オマーン2番手の銀行バンクドファール リップルネットで決済スタート インドの国際送金市場狙う

中東オマーンで2番目に大きな銀行であるBankDhofar(バンクドファール)が、インドへの国際送金のためリップルの決済ネットワークであるリップルネットを使い始めた。リップル社の南アジアとMENA(中東・北アフリカ)担当者のツイートから明らかになった。

バンクドファールは、リップルネットを使うオマーン初の銀行。リップルネットの技術により、クロスボーダー(国をまたいだ)送金を「2分未満」で提供できるという。オマーンにいる非居住者のインド人がリアルタイムの支払いができるようになるそうだ。
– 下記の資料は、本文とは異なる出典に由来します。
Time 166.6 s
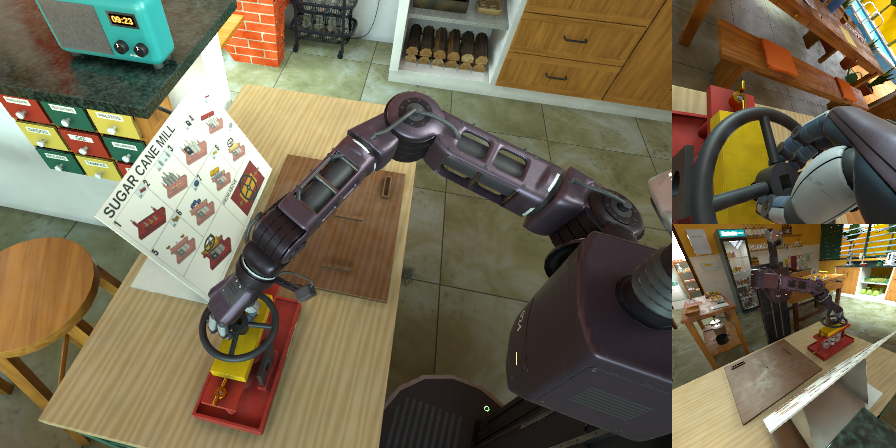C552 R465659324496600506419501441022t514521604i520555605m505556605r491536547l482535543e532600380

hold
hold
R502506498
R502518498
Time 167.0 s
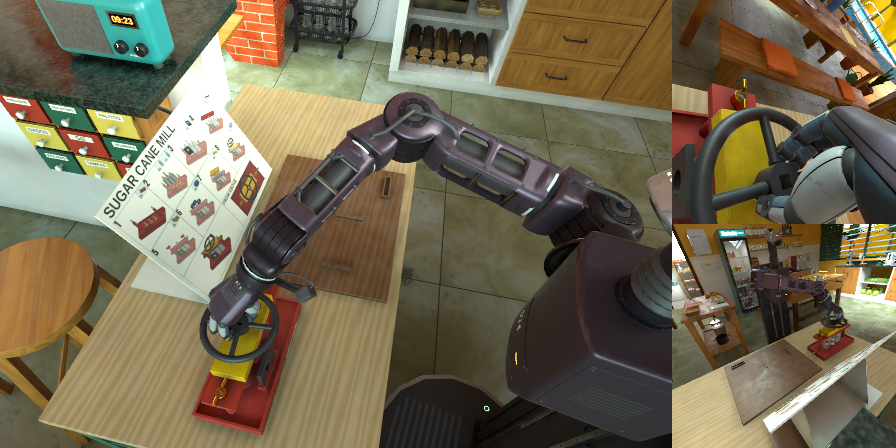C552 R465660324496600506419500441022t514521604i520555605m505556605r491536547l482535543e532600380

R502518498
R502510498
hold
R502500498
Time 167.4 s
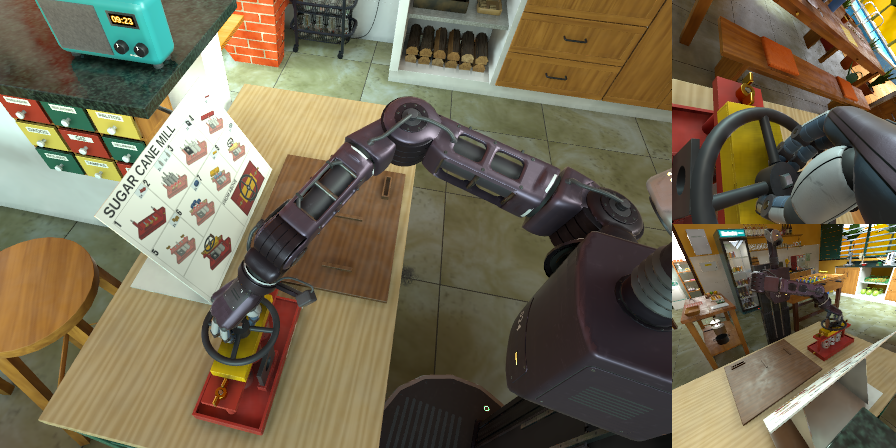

バンクドファールは昨年5月、リップルネットへの参画を発表。その際、仮想通貨XRPの使用が義務となるxRapidを使うかどうかは明らかにしていなかった。 

リップルネットに参画する企業は世界で増加している。

今月10日、中東の送金サービス企業UAEエクスチェンジとUnimoniを持つFinablr(フィナブラー)社が、リップルネットを使ってタイでサービスを開始すると発表。また昨年末には、クウェート国立銀行(NBK)が、リップルネットのブロックチェーン技術を基盤にしたクロスボーダーの送金サービスを立ち上げたことが明らかになった

今年1月時点で、リップルネットに参加する金融機関は200社を超えている。

リップル社は、現在、国際送金の大手SWIFT(国際銀行間通信協会)を追い抜くことを目指している。

SWIFTは、現在世界200カ国に1万1000社以上の提携金融機関にサービスを提供。ただ送金にかかる時間が数日と遅く手数料が高いことが問題となっていおり、代替手段として送金完了まで数秒でコストも安いリップルに注目が集まっている。